0: v=06 e=0000 i=0 cpl=0 IP=0008:000f0000 pc=000f0000 SP=0010:00000fc0 env->regs[R_EAX]=00000000
1: v=0d e=0032 i=0 cpl=0 IP=0008:000f0000 pc=000f0000 SP=0010:00000fc0 env->regs[R_EAX]=0000
2: v=08 e=0000 i=0 cpl=0 IP=0008:000f0000 pc=000f0000 SP=0010:00000fc0 env->regs[R_EAX]=0000

What is causing this problem and how can I fix it so that QEMU will properly reboot and launch GRUB again?

Answer 1

The original Operating System code required effort to determine the root cause of this problem. The example makes it easier for people to potentially spot the culprit. Finding this problem in the original code took some effort.

---

The primary problem is that you have placed the Multiboot section (with the Multiboot2 header) at Virtual Memory Address (VMA) 0x500 in the linker script with this:

SECTIONS
{
    . = 0x500;
    .boot :
    {
        *(*.mboot*)
    }
    . = kern_vma;
    .text ALIGN(4K) :
    {
         *(*.text*)
    }
    .bss ALIGN(4K) :
    {
         *(.bss)
    }
}

The VMA and Load Memory Address (LMA) are both set to 0x500 when the .boot section is emitted by the linker. The problem is that GRUB will attempt to load this section at memory address 0x500 when reading your ELF executable. Placing any code and data below 0x100000 is a very bad idea. GRUB will use this area of memory for doing all its boot related tasks including loading your kernel. You may be inadvertently overwriting memory that GRUB is using, potentially putting the machine in an undefined state. It may work on some machines running GRUB and not others. Problems may manifest in other ways.
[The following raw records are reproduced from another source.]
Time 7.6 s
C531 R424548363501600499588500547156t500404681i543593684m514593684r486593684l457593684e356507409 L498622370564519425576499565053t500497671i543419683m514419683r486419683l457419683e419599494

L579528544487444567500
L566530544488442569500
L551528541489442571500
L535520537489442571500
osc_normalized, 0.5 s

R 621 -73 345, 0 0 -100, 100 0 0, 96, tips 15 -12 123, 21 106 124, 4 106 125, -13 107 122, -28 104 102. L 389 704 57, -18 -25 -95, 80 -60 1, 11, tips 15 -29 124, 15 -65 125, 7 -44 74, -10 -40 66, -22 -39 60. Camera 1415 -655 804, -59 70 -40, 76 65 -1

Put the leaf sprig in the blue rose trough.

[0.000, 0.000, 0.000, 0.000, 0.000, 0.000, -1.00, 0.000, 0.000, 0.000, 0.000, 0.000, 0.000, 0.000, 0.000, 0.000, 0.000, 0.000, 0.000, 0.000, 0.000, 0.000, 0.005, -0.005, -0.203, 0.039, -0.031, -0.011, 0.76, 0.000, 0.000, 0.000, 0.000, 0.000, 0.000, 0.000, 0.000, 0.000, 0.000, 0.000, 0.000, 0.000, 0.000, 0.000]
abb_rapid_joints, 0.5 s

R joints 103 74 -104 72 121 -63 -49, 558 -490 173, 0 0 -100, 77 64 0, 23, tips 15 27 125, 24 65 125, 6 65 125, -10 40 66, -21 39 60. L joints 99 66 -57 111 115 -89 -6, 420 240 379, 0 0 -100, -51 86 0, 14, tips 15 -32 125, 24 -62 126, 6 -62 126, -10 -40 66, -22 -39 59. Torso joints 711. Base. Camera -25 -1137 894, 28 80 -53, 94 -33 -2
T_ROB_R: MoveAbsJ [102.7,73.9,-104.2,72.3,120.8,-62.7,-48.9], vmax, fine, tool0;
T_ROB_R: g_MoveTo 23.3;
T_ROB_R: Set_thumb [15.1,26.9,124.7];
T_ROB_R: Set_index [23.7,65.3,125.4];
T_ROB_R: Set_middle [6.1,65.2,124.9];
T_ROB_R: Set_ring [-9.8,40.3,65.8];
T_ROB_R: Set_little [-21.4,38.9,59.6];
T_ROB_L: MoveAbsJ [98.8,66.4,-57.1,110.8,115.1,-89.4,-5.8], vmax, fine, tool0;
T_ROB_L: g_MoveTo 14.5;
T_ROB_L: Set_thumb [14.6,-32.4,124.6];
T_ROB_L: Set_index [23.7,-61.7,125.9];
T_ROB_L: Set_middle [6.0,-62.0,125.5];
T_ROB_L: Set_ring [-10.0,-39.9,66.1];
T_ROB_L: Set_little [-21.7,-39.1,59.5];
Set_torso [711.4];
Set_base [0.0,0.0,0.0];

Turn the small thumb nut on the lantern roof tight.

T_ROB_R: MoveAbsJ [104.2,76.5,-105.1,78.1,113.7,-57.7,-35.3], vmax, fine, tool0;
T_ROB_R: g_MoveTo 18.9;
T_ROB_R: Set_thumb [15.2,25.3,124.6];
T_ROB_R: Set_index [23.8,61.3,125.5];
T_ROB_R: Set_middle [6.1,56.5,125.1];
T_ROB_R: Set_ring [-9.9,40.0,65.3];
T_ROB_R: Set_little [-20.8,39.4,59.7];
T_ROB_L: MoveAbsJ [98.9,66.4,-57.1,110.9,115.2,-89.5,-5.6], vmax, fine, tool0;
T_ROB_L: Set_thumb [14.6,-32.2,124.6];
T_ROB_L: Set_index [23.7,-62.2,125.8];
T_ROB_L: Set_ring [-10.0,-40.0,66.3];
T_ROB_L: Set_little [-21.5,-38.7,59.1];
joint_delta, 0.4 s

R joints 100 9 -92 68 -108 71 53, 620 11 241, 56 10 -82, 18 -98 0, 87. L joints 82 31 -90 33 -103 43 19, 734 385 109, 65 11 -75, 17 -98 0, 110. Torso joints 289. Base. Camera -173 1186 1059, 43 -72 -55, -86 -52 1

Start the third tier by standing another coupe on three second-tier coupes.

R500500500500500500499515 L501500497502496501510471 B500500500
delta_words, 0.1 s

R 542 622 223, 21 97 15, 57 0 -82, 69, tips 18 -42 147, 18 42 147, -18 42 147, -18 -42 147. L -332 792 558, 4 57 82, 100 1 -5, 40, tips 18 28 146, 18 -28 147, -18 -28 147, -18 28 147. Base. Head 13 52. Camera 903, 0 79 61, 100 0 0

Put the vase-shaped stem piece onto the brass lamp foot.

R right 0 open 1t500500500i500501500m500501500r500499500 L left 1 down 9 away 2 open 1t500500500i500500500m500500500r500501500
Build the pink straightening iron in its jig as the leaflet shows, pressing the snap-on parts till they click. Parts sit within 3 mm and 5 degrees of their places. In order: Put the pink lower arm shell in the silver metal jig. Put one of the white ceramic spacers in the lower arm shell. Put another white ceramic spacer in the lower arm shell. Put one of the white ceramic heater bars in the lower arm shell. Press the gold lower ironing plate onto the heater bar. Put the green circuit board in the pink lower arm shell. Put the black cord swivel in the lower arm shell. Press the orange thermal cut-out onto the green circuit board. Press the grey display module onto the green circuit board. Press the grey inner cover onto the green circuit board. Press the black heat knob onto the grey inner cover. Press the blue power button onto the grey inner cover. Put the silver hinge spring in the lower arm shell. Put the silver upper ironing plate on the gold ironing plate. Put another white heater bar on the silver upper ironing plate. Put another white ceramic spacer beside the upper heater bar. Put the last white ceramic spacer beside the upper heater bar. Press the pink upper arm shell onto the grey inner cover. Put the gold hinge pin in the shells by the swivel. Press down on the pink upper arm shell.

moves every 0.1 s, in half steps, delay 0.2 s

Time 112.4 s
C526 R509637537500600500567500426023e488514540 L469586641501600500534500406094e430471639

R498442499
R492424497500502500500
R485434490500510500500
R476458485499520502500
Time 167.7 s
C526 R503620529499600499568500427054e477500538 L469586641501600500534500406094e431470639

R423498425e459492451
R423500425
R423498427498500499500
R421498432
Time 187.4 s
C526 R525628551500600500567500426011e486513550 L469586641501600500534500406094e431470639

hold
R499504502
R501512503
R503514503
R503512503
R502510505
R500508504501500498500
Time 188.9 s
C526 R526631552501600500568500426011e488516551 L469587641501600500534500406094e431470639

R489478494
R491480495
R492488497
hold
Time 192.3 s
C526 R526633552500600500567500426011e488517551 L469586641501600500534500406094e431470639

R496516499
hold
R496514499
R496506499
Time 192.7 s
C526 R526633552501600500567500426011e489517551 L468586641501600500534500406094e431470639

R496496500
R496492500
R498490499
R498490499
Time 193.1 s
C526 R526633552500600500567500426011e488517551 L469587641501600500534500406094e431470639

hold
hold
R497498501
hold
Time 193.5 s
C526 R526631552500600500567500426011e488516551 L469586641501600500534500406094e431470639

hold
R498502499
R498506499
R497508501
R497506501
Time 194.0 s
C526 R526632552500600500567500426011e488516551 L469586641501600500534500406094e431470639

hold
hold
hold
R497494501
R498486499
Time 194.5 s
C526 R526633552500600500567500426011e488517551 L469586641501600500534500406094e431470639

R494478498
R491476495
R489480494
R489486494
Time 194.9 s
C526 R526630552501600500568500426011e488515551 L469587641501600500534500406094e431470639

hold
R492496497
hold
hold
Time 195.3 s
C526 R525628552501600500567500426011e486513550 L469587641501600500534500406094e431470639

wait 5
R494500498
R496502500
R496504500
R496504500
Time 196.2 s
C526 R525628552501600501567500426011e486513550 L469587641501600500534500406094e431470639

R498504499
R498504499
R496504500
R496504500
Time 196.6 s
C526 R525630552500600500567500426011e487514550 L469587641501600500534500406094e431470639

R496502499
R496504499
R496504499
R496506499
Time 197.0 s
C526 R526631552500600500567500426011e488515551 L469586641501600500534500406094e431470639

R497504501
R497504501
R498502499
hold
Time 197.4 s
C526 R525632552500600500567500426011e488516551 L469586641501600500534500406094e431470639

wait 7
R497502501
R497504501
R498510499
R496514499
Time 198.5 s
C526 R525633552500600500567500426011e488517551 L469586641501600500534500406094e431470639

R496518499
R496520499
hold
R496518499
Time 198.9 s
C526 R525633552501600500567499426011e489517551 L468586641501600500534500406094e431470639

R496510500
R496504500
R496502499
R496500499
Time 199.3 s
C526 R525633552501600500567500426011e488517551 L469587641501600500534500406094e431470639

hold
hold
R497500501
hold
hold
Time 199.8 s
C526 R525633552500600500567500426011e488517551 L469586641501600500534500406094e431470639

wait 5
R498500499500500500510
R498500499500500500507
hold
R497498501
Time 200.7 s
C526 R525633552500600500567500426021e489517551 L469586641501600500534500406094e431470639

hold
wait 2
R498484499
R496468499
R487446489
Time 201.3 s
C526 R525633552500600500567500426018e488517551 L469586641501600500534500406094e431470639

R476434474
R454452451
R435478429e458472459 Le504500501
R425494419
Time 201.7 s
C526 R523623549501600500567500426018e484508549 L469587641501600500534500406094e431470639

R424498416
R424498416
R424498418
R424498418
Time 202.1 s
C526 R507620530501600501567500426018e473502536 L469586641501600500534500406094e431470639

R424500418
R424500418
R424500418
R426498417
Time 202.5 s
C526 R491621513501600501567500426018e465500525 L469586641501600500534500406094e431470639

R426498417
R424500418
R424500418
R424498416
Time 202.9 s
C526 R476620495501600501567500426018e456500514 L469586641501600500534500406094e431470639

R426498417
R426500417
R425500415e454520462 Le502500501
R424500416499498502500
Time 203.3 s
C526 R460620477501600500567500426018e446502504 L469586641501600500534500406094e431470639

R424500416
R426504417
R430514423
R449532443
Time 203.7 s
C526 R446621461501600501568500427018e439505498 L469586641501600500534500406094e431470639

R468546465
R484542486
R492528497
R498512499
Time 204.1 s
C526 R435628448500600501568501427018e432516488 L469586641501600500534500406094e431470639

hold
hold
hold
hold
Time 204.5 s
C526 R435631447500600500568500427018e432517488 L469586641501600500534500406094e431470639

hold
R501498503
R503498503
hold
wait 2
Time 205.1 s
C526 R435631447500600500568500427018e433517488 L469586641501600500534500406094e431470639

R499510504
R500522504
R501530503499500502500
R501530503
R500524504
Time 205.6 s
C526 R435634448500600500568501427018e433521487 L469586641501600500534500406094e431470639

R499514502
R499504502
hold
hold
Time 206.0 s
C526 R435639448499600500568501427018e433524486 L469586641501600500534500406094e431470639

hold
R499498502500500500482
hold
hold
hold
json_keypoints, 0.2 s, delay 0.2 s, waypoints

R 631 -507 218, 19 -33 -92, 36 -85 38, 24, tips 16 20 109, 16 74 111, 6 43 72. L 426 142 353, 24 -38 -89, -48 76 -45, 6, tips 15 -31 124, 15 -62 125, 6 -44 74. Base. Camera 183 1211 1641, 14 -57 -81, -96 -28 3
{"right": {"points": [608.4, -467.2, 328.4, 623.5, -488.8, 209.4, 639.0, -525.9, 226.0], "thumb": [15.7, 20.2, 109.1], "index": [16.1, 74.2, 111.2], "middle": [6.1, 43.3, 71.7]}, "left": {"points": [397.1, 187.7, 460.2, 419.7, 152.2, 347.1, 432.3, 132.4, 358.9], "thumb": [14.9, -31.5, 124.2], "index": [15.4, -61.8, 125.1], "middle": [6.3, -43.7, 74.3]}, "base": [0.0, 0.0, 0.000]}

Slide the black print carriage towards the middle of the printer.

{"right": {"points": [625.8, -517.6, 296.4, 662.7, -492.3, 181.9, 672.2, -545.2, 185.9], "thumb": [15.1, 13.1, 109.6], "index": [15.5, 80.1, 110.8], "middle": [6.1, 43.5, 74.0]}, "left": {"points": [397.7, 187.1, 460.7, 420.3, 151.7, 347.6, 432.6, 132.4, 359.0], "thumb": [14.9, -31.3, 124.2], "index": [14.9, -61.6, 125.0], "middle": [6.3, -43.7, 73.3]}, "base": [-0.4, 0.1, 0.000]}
The only rules from the Multiboot2 specification about the location of the Multiboot2 header is that it be aligned on a Quadword Word boundary (64-bit) and fall within the first 32,768 bytes of the ELF file. You don't need to place the Multiboot2 header below 0x100000. That is unnecessary. Place it before your code and data above 0x100000. This should work:

ENTRY(_start);

kern_vma = 0x100000;

SECTIONS
{
    . = kern_vma;
    .boot :
    {
        *(*.mboot*)
    }
    .text ALIGN(4K) :
    {
         *(*.text*)
    }
    .bss ALIGN(4K) :
    {
         *(.bss)
    }
}

In your case writing to memory below 0x100000 at 0x500 prevents QEMU from rebooting properly which in turn prevents GRUB from restarting. The exact nature of the failure I'm not sure of, but the results are pretty apparent in this case.

If booting with the original Multiboot specification the same thing applies, although the Multiboot header only has to be aligned on a Double Word boundary (32-bit) and be within the first 8192 bytes of the ELF executable.